Lo descortés no quita lo anacrónico

Al programar en un lugar distinto y en un horario vespertino la entrega de los premios Gardel correspondientes a las categorías cuarteteras, CAPIF parece haber castigado a los intérpretes de ese género, tal vez bajo la suposición de que la audiencia de la ceremonia principal prefiere ver a otros artistas.

Cultura 03 de junio de 2024 J.C. Maraddón J.C. Maraddón
ilustra premio gardel

J.C. Maraddón

De ser un género cuya exclusiva propagación se circunscribía a la pampa gringa cordobesa, el cuarteto se desplazó hacia la capital provincial junto a la migración provocada por el arribo de las automotrices extranjeras que se radicaron en la ciudad de Córdoba y demandaron una cuota extra de mano de obra. Por eso puede fecharse en la segunda mitad de los años sesenta el periodo en que ese estilo se hizo fuerte en el contexto urbano, que iba a ser en definitiva el que lo consagraría como la música regional por excelencia, sin olvidar ese origen rural del que no reniega.

Una vez asentado en La Docta, el tunga tunga no sólo fascinó a los cordobeses nacidos y criados, sino que también llegó a oídos de muchos que convergían desde otras provincias para trabajar o estudiar en este lugar. A su regreso, o cuando volvían de visita a su terruño natal, ellos llevaban la buena nueva de la existencia de aquel ritmo danzante, que por esa vía se fue esparciendo más allá de los límites provinciales, sobre todo en el noroeste argentino, donde incluso empezaron a surgir exponentes locales que se encargaban de mantener encendida la llama del baile.

Entre fines de los setenta y comienzos de los ochenta, fueron los propios cordobeses los que abandonaron su patria chica para establecerse en el conurbano bonaerense, en busca de mejores posibilidades.

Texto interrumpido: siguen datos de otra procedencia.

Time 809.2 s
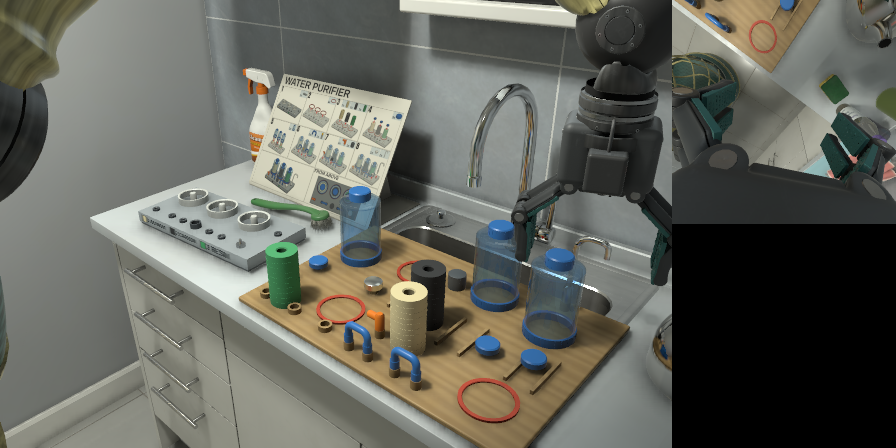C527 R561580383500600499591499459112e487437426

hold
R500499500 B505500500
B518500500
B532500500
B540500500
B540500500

Aunque en la mayoría de los casos no lograron incrementar su nivel de vida, fue en ese caldo de cultivo cultural del Gran Buenos Aires que el cuarteto encontró nuevos seguidores, quienes junto con los fanáticos de la cumbia dieron forma al circuito de la bailanta, cuyo crecimiento se hizo notar en la década del noventa, cuando copó medios de comunicación, clubes y demás salones de fiestas.

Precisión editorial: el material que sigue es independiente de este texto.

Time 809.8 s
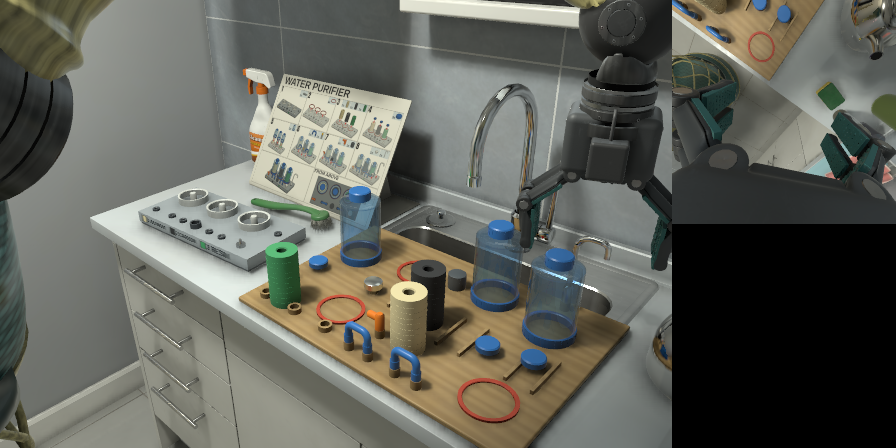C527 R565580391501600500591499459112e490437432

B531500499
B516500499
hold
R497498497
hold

De esa colorida melange iba a surgir el Potro Rodrigo, encargado de que la cruzada cuartetera terminara imponiéndose en todo el país, gracias al carisma y la entrega de un cantante que, pese a morir muy joven, consiguió alcanzar la estatura de ídolo nacional. Sus canciones más conocidas también tuvieron repercusión fronteras afuera, lo que coronó un remate triunfal para esa parábola que se inició en las chacras del este cordobés y que por vía de Rodrigo obtuvo un pasaporte que le daba acceso a los mercados discográficos globales, tanto para él como para otros cultores del género.

A casi 24 años del fallecimiento de este músico impar, ese tunga tunga al que él tanto impulsó y defendió ha sufrido un acto discriminatorio que, por fuera de cualquier chauvinismo, merece un análisis que quizás exceda lo musical. Porque al programar en un lugar distinto y en un horario vespertino la entrega de los premios Gardel correspondientes (entre otras) a las categorías cuarteteras, CAPIF parece haber castigado a los intérpretes de esa corriente, tal vez bajo la suposición de que la audiencia de la ceremonia principal prefiere ver a otros artistas y no a los que practican ese estilo.

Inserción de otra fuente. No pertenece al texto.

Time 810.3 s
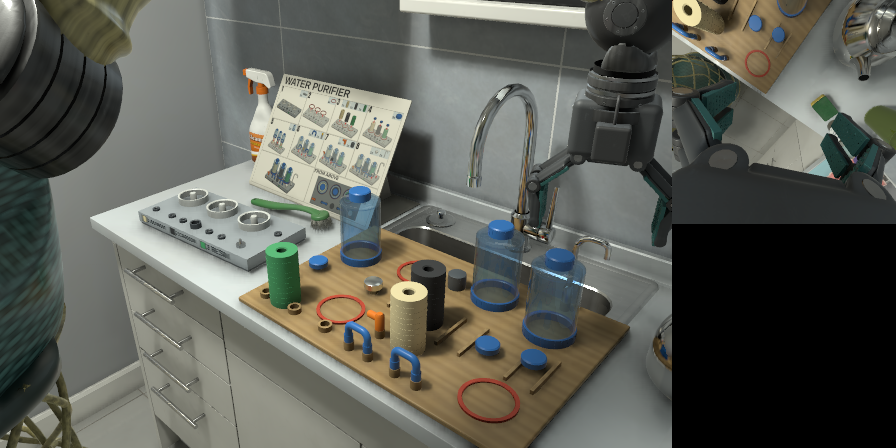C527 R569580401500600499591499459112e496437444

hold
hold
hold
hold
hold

Quizás no sea suficiente haber emergido de ambientes marginales para, a fuerza de dedicación y enjundia, alcanzar hoy con sus cultores a un público que supera las cuestiones geográficas o los prejuicios de clase. Es probable que el cuarteto, que ha sabido sobreponerse a desprecios de toda laya, no le dé trascendencia a este gesto despectivo y prosiga con lo suyo, aportando no pocos ingresos al negocio del disco. Pero tamaña descortesía, que se ampara en la siempre útil excusa de que el tiempo es tirano, no deja de manifestar un sesgo anacrónico por parte de los organizadores.